Quick answer: Yes, with hang detection and an in-game report button, freezes are captured alongside crashes. The reason is that a freeze doesn't terminate the process, so it needs hang detection or a player-triggered report rather than pure crash capture. In practice, capture every failure automatically with its stack trace, device, and build, group identical ones, and tie each to its build, and this becomes part of how you ship a stable game.
It is a fair question, and the honest answer is more useful than a one-word yes or no. Yes, with hang detection and an in-game report button, freezes are captured alongside crashes. The reason comes down to how capture actually works: a freeze doesn't terminate the process, so it needs hang detection or a player-triggered report rather than pure crash capture. This guide explains what that means in practice and how to get the most out of it.
The honest answer
Yes, with hang detection and an in-game report button, freezes are captured alongside crashes. The key thing to understand is that a freeze doesn't terminate the process, so it needs hang detection or a player-triggered report rather than pure crash capture. That is not a limitation to work around so much as a fact about how failures behave once your game is on real hardware in real hands.

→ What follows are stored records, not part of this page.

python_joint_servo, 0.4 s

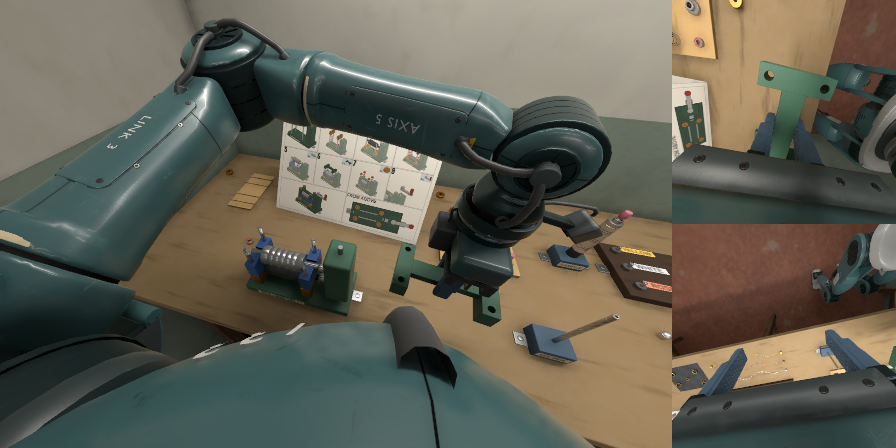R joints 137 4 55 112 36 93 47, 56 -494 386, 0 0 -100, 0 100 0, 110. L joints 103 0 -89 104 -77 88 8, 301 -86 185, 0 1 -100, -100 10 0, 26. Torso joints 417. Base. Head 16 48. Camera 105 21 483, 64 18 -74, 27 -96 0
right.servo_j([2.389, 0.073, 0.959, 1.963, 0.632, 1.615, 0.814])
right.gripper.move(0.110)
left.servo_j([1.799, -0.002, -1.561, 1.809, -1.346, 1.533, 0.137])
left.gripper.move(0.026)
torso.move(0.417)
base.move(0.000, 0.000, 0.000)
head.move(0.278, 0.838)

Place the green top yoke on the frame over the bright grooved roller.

Once you accept that, the practical implications are clear. Capture is most valuable precisely where your own visibility ends — the device you do not own, the sequence you never run, the build a player updated to — which is exactly where the failures that cost you players tend to live.
Why the report you get is never the whole story
When a player does take the time to tell you something broke, the message is almost always thin: “it crashed,” maybe a screenshot, rarely a version number, and almost never the exact steps. You are left reconstructing the scene of an accident from a single blurry photo. The information you actually need to fix the bug — the stack trace, the device, the build, the state the game was in — is precisely what a human report leaves out.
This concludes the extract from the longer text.